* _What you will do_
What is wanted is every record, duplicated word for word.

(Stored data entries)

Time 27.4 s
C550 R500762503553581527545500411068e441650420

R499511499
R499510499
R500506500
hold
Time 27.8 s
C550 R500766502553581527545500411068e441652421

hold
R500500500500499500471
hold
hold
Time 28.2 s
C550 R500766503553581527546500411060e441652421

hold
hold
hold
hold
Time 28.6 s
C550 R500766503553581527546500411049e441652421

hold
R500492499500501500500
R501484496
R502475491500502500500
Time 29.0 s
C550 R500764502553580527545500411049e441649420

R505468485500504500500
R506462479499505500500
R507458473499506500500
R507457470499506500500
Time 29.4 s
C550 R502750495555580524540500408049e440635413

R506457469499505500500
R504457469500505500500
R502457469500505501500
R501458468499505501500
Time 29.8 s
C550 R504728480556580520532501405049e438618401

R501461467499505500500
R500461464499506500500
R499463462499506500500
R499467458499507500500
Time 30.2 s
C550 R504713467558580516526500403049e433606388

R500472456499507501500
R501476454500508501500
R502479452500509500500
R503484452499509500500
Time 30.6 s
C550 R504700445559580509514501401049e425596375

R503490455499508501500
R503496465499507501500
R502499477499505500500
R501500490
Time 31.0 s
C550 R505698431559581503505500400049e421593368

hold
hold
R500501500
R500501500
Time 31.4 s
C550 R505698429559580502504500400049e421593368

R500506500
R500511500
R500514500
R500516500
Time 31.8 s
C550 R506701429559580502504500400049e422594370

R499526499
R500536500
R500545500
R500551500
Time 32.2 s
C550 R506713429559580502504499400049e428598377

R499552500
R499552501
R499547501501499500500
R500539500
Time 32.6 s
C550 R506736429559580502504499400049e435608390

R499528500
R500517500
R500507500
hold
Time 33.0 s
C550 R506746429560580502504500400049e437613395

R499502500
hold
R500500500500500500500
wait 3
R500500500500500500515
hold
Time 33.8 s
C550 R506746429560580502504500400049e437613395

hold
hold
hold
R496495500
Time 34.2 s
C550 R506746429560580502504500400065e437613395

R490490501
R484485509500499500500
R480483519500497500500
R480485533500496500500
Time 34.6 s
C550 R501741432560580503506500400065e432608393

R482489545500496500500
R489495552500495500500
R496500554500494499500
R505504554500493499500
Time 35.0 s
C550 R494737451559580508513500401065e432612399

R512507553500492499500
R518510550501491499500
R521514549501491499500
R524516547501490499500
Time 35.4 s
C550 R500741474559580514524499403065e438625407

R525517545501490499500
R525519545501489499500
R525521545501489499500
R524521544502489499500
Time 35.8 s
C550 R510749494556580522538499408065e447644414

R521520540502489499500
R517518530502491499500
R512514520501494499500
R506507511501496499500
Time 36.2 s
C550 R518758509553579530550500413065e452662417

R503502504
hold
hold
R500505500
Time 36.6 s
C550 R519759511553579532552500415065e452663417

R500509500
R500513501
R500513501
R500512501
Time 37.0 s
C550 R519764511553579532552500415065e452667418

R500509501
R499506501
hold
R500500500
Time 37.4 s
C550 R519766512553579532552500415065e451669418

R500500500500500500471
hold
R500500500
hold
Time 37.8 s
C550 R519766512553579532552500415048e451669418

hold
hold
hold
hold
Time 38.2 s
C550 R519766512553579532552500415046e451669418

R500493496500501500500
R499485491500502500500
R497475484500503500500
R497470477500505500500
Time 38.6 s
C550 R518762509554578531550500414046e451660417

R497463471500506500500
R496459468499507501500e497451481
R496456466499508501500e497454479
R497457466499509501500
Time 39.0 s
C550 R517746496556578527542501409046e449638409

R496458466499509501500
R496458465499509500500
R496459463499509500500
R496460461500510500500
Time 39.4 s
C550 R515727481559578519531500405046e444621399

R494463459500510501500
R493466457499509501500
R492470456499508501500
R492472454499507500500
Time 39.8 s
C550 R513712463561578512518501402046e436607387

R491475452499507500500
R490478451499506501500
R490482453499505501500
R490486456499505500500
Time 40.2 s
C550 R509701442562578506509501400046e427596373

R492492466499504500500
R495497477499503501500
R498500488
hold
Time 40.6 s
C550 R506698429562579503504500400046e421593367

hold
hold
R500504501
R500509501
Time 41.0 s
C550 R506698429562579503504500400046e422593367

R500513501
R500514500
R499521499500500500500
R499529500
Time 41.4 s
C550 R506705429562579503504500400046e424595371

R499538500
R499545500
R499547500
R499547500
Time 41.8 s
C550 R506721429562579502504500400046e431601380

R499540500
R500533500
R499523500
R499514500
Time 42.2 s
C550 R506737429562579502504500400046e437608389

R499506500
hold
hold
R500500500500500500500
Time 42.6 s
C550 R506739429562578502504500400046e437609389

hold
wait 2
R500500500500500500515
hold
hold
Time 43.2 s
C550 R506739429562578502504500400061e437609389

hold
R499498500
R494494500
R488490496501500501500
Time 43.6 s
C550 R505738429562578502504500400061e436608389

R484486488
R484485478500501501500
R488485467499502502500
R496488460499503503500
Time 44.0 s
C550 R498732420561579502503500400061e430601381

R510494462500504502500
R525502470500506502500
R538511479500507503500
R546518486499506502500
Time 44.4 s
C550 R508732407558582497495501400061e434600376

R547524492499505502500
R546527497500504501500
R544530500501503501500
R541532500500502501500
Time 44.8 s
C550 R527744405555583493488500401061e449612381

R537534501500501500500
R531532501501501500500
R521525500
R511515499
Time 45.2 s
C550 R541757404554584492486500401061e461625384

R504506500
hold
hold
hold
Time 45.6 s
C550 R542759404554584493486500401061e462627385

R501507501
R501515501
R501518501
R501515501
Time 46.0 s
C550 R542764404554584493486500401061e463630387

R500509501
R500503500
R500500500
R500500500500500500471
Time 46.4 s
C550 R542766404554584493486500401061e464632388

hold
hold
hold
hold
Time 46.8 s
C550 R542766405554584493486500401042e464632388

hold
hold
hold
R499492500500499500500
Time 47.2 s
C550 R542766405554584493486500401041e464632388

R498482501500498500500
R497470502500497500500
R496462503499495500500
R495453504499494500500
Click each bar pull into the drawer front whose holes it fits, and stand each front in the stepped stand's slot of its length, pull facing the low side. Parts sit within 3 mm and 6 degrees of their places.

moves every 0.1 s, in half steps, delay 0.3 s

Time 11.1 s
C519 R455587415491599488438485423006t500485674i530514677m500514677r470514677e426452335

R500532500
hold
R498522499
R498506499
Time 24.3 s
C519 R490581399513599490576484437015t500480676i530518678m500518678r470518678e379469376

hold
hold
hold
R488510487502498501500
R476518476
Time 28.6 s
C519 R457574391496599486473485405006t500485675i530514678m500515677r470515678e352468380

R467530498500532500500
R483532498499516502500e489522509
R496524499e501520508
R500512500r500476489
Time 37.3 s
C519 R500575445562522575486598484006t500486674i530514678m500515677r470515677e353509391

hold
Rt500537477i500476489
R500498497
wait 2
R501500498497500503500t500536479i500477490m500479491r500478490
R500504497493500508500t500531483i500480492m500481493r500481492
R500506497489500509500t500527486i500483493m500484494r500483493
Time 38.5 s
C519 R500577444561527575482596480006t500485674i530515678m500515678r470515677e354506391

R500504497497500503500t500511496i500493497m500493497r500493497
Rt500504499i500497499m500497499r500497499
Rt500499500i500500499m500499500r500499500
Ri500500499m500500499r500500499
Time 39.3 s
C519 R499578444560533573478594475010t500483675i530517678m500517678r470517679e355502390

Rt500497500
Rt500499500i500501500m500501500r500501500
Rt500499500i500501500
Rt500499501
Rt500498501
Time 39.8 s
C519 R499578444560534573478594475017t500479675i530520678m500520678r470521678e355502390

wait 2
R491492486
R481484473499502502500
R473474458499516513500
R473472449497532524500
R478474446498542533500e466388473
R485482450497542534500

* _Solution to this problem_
Time 27.4 s
C550 R500762503553581527545500411068e441650420

R499511499
R499510499
R500506500
hold
Time 27.8 s
C550 R500766502553581527545500411068e441652421

hold
R500500500500499500471
hold
hold
Time 28.2 s
C550 R500766503553581527546500411060e441652421

hold
hold
hold
hold
Time 28.6 s
C550 R500766503553581527546500411049e441652421

hold
R500492499500501500500
R501484496
R502475491500502500500
Time 29.0 s
C550 R500764502553580527545500411049e441649420

R505468485500504500500
R506462479499505500500
R507458473499506500500
R507457470499506500500
Time 29.4 s
C550 R502750495555580524540500408049e440635413

R506457469499505500500
R504457469500505500500
R502457469500505501500
R501458468499505501500
Time 29.8 s
C550 R504728480556580520532501405049e438618401

R501461467499505500500
R500461464499506500500
R499463462499506500500
R499467458499507500500
Time 30.2 s
C550 R504713467558580516526500403049e433606388

R500472456499507501500
R501476454500508501500
R502479452500509500500
R503484452499509500500
Time 30.6 s
C550 R504700445559580509514501401049e425596375

R503490455499508501500
R503496465499507501500
R502499477499505500500
R501500490
Time 31.0 s
C550 R505698431559581503505500400049e421593368

hold
hold
R500501500
R500501500
Time 31.4 s
C550 R505698429559580502504500400049e421593368

R500506500
R500511500
R500514500
R500516500
Time 31.8 s
C550 R506701429559580502504500400049e422594370

R499526499
R500536500
R500545500
R500551500
Time 32.2 s
C550 R506713429559580502504499400049e428598377

R499552500
R499552501
R499547501501499500500
R500539500
Time 32.6 s
C550 R506736429559580502504499400049e435608390

R499528500
R500517500
R500507500
hold
Time 33.0 s
C550 R506746429560580502504500400049e437613395

R499502500
hold
R500500500500500500500
wait 3
R500500500500500500515
hold
Time 33.8 s
C550 R506746429560580502504500400049e437613395

hold
hold
hold
R496495500
Time 34.2 s
C550 R506746429560580502504500400065e437613395

R490490501
R484485509500499500500
R480483519500497500500
R480485533500496500500
Time 34.6 s
C550 R501741432560580503506500400065e432608393

R482489545500496500500
R489495552500495500500
R496500554500494499500
R505504554500493499500
Time 35.0 s
C550 R494737451559580508513500401065e432612399

R512507553500492499500
R518510550501491499500
R521514549501491499500
R524516547501490499500
Time 35.4 s
C550 R500741474559580514524499403065e438625407

R525517545501490499500
R525519545501489499500
R525521545501489499500
R524521544502489499500
Time 35.8 s
C550 R510749494556580522538499408065e447644414

R521520540502489499500
R517518530502491499500
R512514520501494499500
R506507511501496499500
Time 36.2 s
C550 R518758509553579530550500413065e452662417

R503502504
hold
hold
R500505500
Time 36.6 s
C550 R519759511553579532552500415065e452663417

R500509500
R500513501
R500513501
R500512501
Time 37.0 s
C550 R519764511553579532552500415065e452667418

R500509501
R499506501
hold
R500500500
Time 37.4 s
C550 R519766512553579532552500415065e451669418

R500500500500500500471
hold
R500500500
hold
Time 37.8 s
C550 R519766512553579532552500415048e451669418

hold
hold
hold
hold
Time 38.2 s
C550 R519766512553579532552500415046e451669418

R500493496500501500500
R499485491500502500500
R497475484500503500500
R497470477500505500500
Time 38.6 s
C550 R518762509554578531550500414046e451660417

R497463471500506500500
R496459468499507501500e497451481
R496456466499508501500e497454479
R497457466499509501500
Time 39.0 s
C550 R517746496556578527542501409046e449638409

R496458466499509501500
R496458465499509500500
R496459463499509500500
R496460461500510500500
Time 39.4 s
C550 R515727481559578519531500405046e444621399

R494463459500510501500
R493466457499509501500
R492470456499508501500
R492472454499507500500
Time 39.8 s
C550 R513712463561578512518501402046e436607387

R491475452499507500500
R490478451499506501500
R490482453499505501500
R490486456499505500500
Time 40.2 s
C550 R509701442562578506509501400046e427596373

R492492466499504500500
R495497477499503501500
R498500488
hold
Time 40.6 s
C550 R506698429562579503504500400046e421593367

hold
hold
R500504501
R500509501
Time 41.0 s
C550 R506698429562579503504500400046e422593367

R500513501
R500514500
R499521499500500500500
R499529500
Time 41.4 s
C550 R506705429562579503504500400046e424595371

R499538500
R499545500
R499547500
R499547500
Time 41.8 s
C550 R506721429562579502504500400046e431601380

R499540500
R500533500
R499523500
R499514500
Time 42.2 s
C550 R506737429562579502504500400046e437608389

R499506500
hold
hold
R500500500500500500500
Time 42.6 s
C550 R506739429562578502504500400046e437609389

hold
wait 2
R500500500500500500515
hold
hold
Time 43.2 s
C550 R506739429562578502504500400061e437609389

hold
R499498500
R494494500
R488490496501500501500
Time 43.6 s
C550 R505738429562578502504500400061e436608389

R484486488
R484485478500501501500
R488485467499502502500
R496488460499503503500
Time 44.0 s
C550 R498732420561579502503500400061e430601381

R510494462500504502500
R525502470500506502500
R538511479500507503500
R546518486499506502500
Time 44.4 s
C550 R508732407558582497495501400061e434600376

R547524492499505502500
R546527497500504501500
R544530500501503501500
R541532500500502501500
Time 44.8 s
C550 R527744405555583493488500401061e449612381

R537534501500501500500
R531532501501501500500
R521525500
R511515499
Time 45.2 s
C550 R541757404554584492486500401061e461625384

R504506500
hold
hold
hold
Time 45.6 s
C550 R542759404554584493486500401061e462627385

R501507501
R501515501
R501518501
R501515501
Time 46.0 s
C550 R542764404554584493486500401061e463630387

R500509501
R500503500
R500500500
R500500500500500500471
Time 46.4 s
C550 R542766404554584493486500401061e464632388

hold
hold
hold
hold
Time 46.8 s
C550 R542766405554584493486500401042e464632388

hold
hold
hold
R499492500500499500500
Time 47.2 s
C550 R542766405554584493486500401041e464632388

R498482501500498500500
R497470502500497500500
R496462503499495500500
R495453504499494500500
Click each bar pull into the drawer front whose holes it fits, and stand each front in the stepped stand's slot of its length, pull facing the low side. Parts sit within 3 mm and 6 degrees of their places.

moves every 0.1 s, in half steps, delay 0.3 s

Time 11.1 s
C519 R455587415491599488438485423006t500485674i530514677m500514677r470514677e426452335

R500532500
hold
R498522499
R498506499
Time 24.3 s
C519 R490581399513599490576484437015t500480676i530518678m500518678r470518678e379469376

hold
hold
hold
R488510487502498501500
R476518476
Time 28.6 s
C519 R457574391496599486473485405006t500485675i530514678m500515677r470515678e352468380

R467530498500532500500
R483532498499516502500e489522509
R496524499e501520508
R500512500r500476489
Time 37.3 s
C519 R500575445562522575486598484006t500486674i530514678m500515677r470515677e353509391

hold
Rt500537477i500476489
R500498497
wait 2
R501500498497500503500t500536479i500477490m500479491r500478490
R500504497493500508500t500531483i500480492m500481493r500481492
R500506497489500509500t500527486i500483493m500484494r500483493
Time 38.5 s
C519 R500577444561527575482596480006t500485674i530515678m500515678r470515677e354506391

R500504497497500503500t500511496i500493497m500493497r500493497
Rt500504499i500497499m500497499r500497499
Rt500499500i500500499m500499500r500499500
Ri500500499m500500499r500500499
Time 39.3 s
C519 R499578444560533573478594475010t500483675i530517678m500517678r470517679e355502390

Rt500497500
Rt500499500i500501500m500501500r500501500
Rt500499500i500501500
Rt500499501
Rt500498501
Time 39.8 s
C519 R499578444560534573478594475017t500479675i530520678m500520678r470521678e355502390

wait 2
R491492486
R481484473499502502500
R473474458499516513500
R473472449497532524500
R478474446498542533500e466388473
R485482450497542534500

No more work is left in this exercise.